One other note when it comes to recording video: the Pi's processor is not capable of transcoding and/or encoding at 1080p on the fly. Luckily, the Logitech C920 has built-in hardware H.264 encoding, so you can pull that stream directly from the camera and save it to disk, bypassing any rendering.
But if I tried with another camera I had that didn't have an encoder built in, the Pi could only record at 5-8 fps at 1080p, 30 fps. It recorded and saved to mp4 just fine if I set it to 480p at 30 fps.
For audio-only recording, it was getting late in the day, so I tried out gnome-audio-recorder, and found that it couldn't even start a recording or find any audio source, it would just give me the error "Unable to set the pipeline to the recording state."

Conclusion
So, in summary, would I recommend the Pi 4 as a worthy general computer for anyone? Definitely no. Would I recommend it as a worthy general computer for a certain subset of computer users. Definitely yes!
If your use of the computer is more oriented towards the browser, a code editor, and the command line (e.g. backend web development, infrastructure development, writing/blogging, and the like), the Pi is perfectly adequate, and with 8GB of RAM, Chromium runs just fine, even if you have a bunch of tabs open.

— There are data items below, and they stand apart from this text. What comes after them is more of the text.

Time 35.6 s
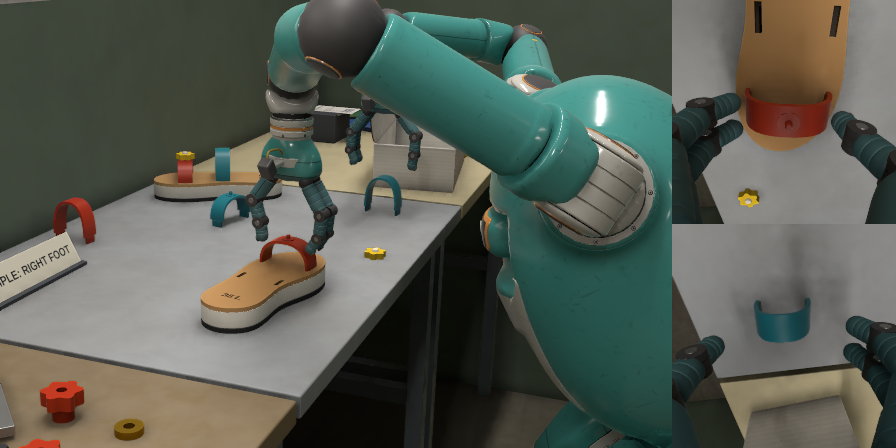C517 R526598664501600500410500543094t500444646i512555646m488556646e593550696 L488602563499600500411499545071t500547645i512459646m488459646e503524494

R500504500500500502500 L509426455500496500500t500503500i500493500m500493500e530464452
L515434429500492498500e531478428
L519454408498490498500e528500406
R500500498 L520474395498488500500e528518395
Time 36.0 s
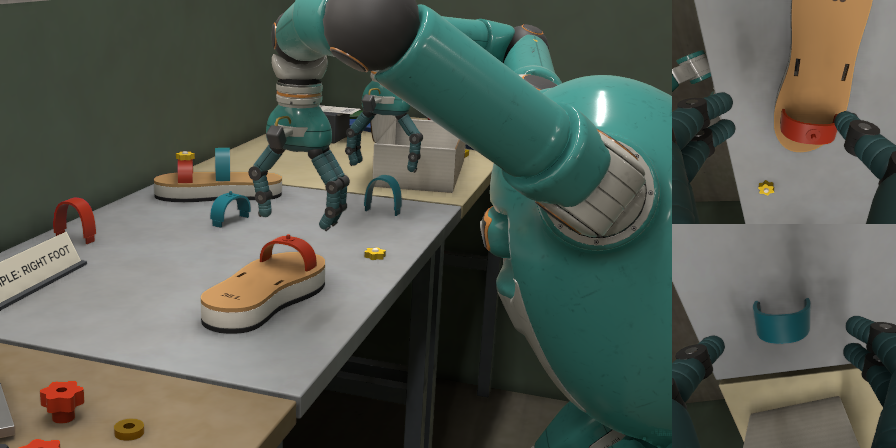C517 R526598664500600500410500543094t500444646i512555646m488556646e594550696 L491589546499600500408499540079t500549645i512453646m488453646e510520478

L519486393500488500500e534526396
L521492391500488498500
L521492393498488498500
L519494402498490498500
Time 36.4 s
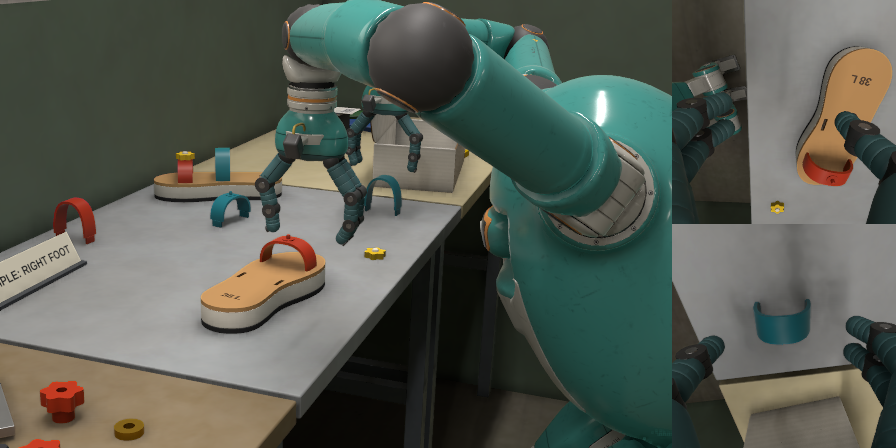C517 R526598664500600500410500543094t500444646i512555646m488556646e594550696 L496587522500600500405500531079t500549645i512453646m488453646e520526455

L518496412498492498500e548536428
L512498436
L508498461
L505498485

With a Flirc case, it's also silent.
All-in cost would be close to $250 for a decent keyboard, mouse, monitor, external SSD and the $75 Pi, which is competitive with low-end Chromebooks and older used laptops.

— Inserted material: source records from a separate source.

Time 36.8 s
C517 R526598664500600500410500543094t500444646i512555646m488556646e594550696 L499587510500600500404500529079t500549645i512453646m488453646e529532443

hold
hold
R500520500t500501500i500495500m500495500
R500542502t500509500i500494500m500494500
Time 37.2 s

One use case where I am considering the Pi 4 is for my kids' first computer. The oldest is getting to the age where it would be good to start experimenting on the computer, and just like I learned the DOS CLI (in the early 1990s), he could learn on Debian, which even has a fancy GUI!
But if you spend a decent amount of time using certain apps like TweetDeck or Tweetbot, a media editing app like Final Cut Pro or iMovie, audio production apps (for things like podcasting), or heavy image editing or graphics illustration apps like those from Adobe (or equivalents like Pixelmater/Acorn, Sketch, etc.), there is nothing even close to their equivalent (unless you're willing to give up a lot on the usability and stability side) that you can currently run on the Raspberry Pi, even with the 64-bit OS.

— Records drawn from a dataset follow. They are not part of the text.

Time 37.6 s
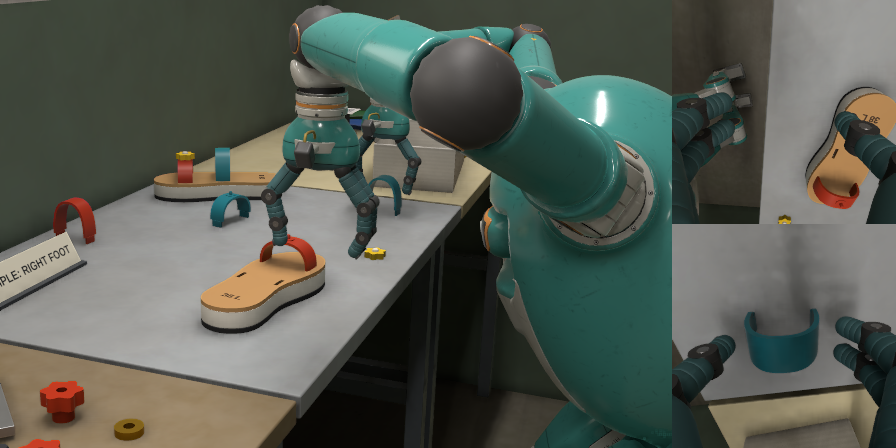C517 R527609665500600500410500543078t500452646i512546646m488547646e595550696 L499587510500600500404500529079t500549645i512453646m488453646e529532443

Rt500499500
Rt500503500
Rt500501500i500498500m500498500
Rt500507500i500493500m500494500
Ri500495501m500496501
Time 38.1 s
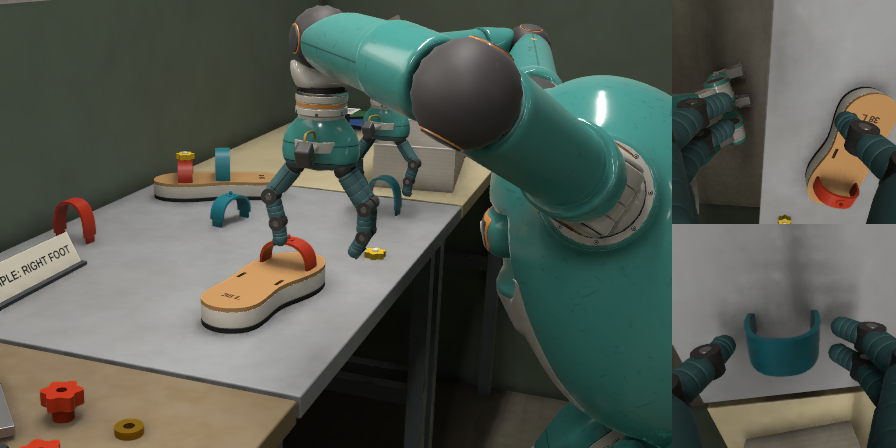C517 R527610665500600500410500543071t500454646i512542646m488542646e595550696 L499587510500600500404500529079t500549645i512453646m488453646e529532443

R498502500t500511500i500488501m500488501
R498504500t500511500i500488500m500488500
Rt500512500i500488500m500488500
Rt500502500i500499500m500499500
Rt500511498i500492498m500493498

I will likely be using Pis more and more for server applications, as their price/performance ratio and energy efficiency have gotten better with every generation, even to the point of being competitive with much more expensive computers for certain workloads. And the Pi 4 is one of the best and easy-to-get-into platforms for that.
But, sadly, I don't think this year is the 'Year of the Linux desktop'. In general, I think 'Linux on the Desktop' for a mainstream audience is always going to be 20 years away, just like nuclear fusion.